When I was 18 I started drinking heavily. It was a problematic time for me – I had very distressing years behind me and ended up in a crappy situation where I was dealing with family issues, a suicidal girlfriend and falling behind badly in school. Alcohol allowed me to relax, unwind and not worry about things or having to face them.
Looking back, I have no idea how I managed to keep my habit concealed for such a long time. I guess it’s true that addicts becomes extremely skilled at doing that. I was either drunk or planning on when I could get drunk again. Location and time didn’t matter. I could be drunk at school. At a relatives birthday party. Among friends or on my own. Day or night. Things got pretty bad for a while. I didn’t have enough money so I resorted to drinking some of the nastiest most revolting stuff you could ever imagine. But hey I didn’t care as long as it got me loaded.
A few times I even feared dying from it. If you have a high tolerance and push yourself into drinking past the stage where you would usually pass out, eventually everything starts slipping away from you. It gets harder to breathe and in my case, a strong sensation that if I fell asleep I wouldn’t wake up again. It was an awful night but I managed to keep myself awake through extreme measures until I finally felt it was safe to pass out.
I think most of the people that resorts to drinking and doing drugs wouldn’t have had to in the first place had things been different. If there hadn’t been so much on my plate to deal with. If I had have more supportive people around me. Someone to sit down & talk to me. Or just give me a hug. The substance is the only thing you can trust will be there for you but at the same time it’s also your archenemy.
Eventually someone did find out to what extent I was hooked on the stuff and had a long hard talk with me. It opened my eyes and gave me the strength to quit. I was fortunate in ways for my withdrawal was never that bad and neither did I feel much of an urge to start drinking again. I abstained from drinking or using any pills (I had also had some pills prescribed like xanax etc). During that time my mentality around these sorts of things really changed. I appreciated being sober and experiencing life to the fullest extent instead of walking around in some haze.

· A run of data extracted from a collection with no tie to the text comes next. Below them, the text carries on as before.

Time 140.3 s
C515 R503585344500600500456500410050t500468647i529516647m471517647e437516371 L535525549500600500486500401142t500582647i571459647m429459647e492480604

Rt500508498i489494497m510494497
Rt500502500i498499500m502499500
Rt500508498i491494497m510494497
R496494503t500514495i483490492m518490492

I think that mentality change is what has kept me on the right track throughout this time and up until now, almost 7 years later, without a single relapse. I can drink occassionally and take meds as required but that’s it. I don’t ever want to fall back into those habits again. Still, as much as I trust myself, I also realize it is wise to tread carefully around these sorts of things. Like many other ex-addicts can probably agree with, alcohol and drugs has a dark dangerous allure to them. In fact everyone should really be careful regardless of if you have a past history with that stuff or not.